Jennifer Scoullar's Blog, page 20
May 4, 2013
Murray Magic
I’ve been up the Murray in South Australia, on a research trip for my new novel. Am only home briefly, and will be going back up the river again in a few days. It’s been a marvellous and enlightening experience. First, a few facts. The Murray is the third longest navigable river in the world, after the Amazon and Nile, stretching 2,520 kilometres from its source to the sea. The mighty Murray-Darling basin is the third largest water catchment on earth. During my trip this grandeur was very much on show – the river remains stunningly beautiful. But the Murray faces many threats today, and these were on show as well. I was surprised at just how in-your-face the river’s problems are, in South Australia at least. Take the levees.

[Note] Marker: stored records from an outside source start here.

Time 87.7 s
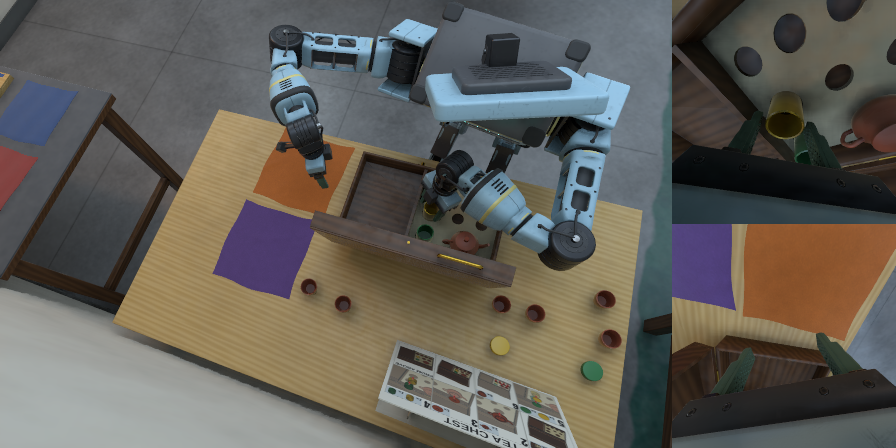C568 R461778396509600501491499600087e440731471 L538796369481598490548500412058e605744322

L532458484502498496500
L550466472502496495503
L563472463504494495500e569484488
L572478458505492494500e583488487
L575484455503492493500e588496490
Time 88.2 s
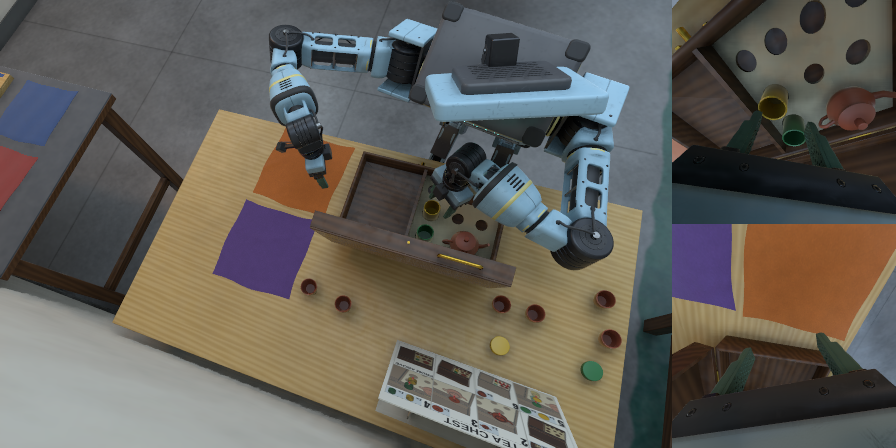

Hundreds of kilometres of levee banks were built after World War One to ‘reclaim’ wetlands for soldier settlers. The once fertile river flats either side soon turned into dry wastelands. The farmers gave up, but the levees remain, protecting a dead landscape from life-giving floods.

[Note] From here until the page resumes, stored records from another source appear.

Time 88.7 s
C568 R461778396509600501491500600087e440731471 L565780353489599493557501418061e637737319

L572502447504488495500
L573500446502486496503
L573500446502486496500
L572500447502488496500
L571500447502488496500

European Carp (actually from Asia) are another example. Old-timers remember a crystal clear river, abounding in aquatic plants, brim-full of Murray Cod and Perch. Millions of carp have actually changed the colour of the river, from clear to muddy. They hoover up the bottom and banks, sucking up water weeds, roots and all, then discharging sediments through their gills. The few plants that survive this treatment, still die because sunlight can no longer penetrate the cloudy water. Native fish and herbivorous water birds such as ducks, swans and spoonbills, have nothing to eat. There were no swans at Swan Reach when I was there. Only pelicans and other fish eating birds, which are thankfully making a small dent in carp numbers.
Problems go on and on. The most common trees along the Murray aren’t River Red Gums anymore, but English willows. They were planted along the river to mark its course, during the early years when the natural flood plain extended many square kilometres. Willows choke banks and channels, out-competing native species. They cause algal blooms by dropping leaves in autumn. And they are thirsty trees along an even thirstier river. CSIRO research shows an extra five and a half megalitres of water per year could be returned to the system for every hectare of willow canopy removed! And every drop counts in a country like ours. Incredibly, in the last twenty years the Marne River, (once a major contributor of water to the Murray) has completely dried up, due to dams in the Barossa Valley.

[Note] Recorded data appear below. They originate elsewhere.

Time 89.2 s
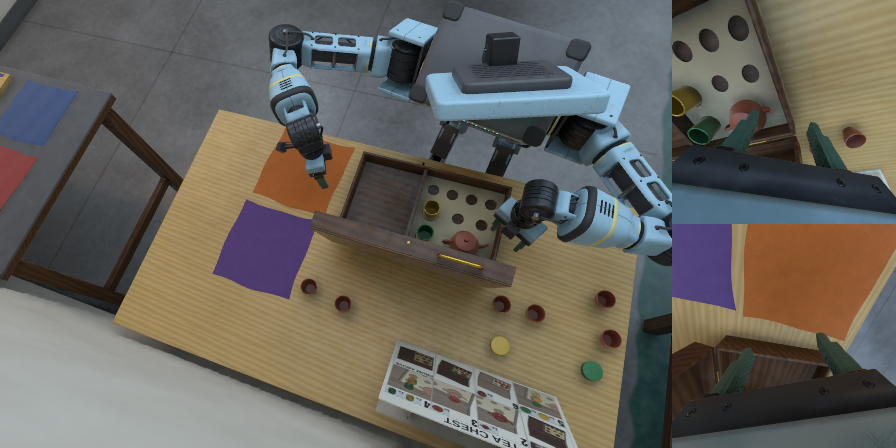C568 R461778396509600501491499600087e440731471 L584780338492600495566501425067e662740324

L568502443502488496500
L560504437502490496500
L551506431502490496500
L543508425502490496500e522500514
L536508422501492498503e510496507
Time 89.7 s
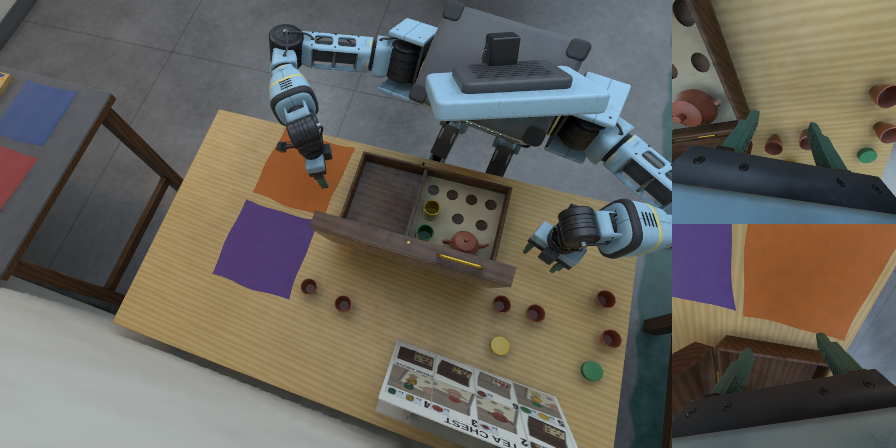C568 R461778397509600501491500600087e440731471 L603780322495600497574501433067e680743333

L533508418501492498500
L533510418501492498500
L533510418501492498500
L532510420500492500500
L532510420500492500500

The Murray River has a mysterious allure. As far as 65 million years ago, it was flowing westwards from the Great Dividing Range. Yet in a mere 200 years we have caused so much damage to this beautiful and ancient wonder of the world. Let’s hope Australia can work together to protect the Murray-Darling basin, truly the lifeblood of eastern Australia. In the meantime, I can’t wait to head back on up the river …

April 29, 2013
Book Giveaway Winners
I’m currently on a research trip for my new novel. I’m on a boat going up the Murray, where internet reception is patchy. This makes blogging tricky, but I’ve found reception at Swan Reach for long enough to make a short post announcing the winners of Aussie Author Month’s book giveaway. The winners of the draw are Mary Preston (Wasp Season) and Theresa Lauf (Brumby’s Run). I’ll email both of you privately in order to get your mailing address. Thank you to all the other commenters. It’s great to see so many people appreciating home-grown Aussie fiction!
Any commenter who missed out can have a signed copy of Wasp Season for $10 or Brumby’s Run for $15 and I will pay the postage. Just drop me an email at jennifer.scoullar@bigpond.com.

April 21, 2013
Happy Earth Day – The Canopy Project
Every year on April 22, more than one billion people take part in Earth Day. Across the globe, individuals, communities, organizations, and governments acknowledge the amazing planet we call home and take action to protect it.
One fabulous Earth Day initiative is the Canopy Project. It aims to plant trees that help communities – especially the world’s impoverished communities – sustain themselves and their local economies. A wonderful by-product of this project is that so many animals have their habitats restored. Trees reverse the impacts of land degradation and provide food, energy and income, helping communities to achieve long-term economic and environmental sustainability. Trees also filter the air and help stave off the effects of climate change. That’s why, earlier this the year, Earth Day Network made a commitment with the Global Poverty Project to plant 10 million trees over the next five years, many of them in the world’s most impoverished places.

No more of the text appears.